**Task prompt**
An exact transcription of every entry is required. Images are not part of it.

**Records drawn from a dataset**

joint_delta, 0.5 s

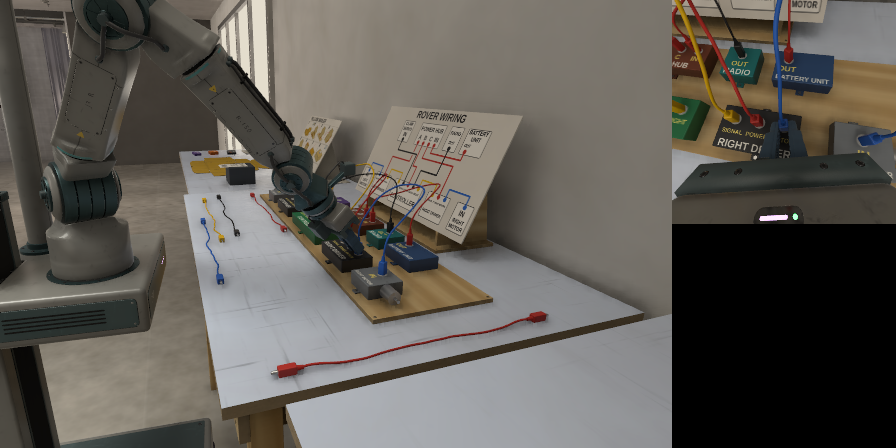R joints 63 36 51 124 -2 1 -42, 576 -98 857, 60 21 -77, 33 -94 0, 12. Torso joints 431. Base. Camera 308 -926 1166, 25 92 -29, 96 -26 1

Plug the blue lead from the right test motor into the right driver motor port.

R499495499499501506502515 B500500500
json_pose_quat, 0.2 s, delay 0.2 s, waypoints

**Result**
joint_delta, 0.5 s

R joints 63 36 51 124 -2 1 -42, 576 -98 857, 60 21 -77, 33 -94 0, 12. Torso joints 431. Base. Camera 308 -926 1166, 25 92 -29, 96 -26 1

Plug the blue lead from the right test motor into the right driver motor port.

R499495499499501506502515 B500500500
json_pose_quat, 0.2 s, delay 0.2 s, waypoints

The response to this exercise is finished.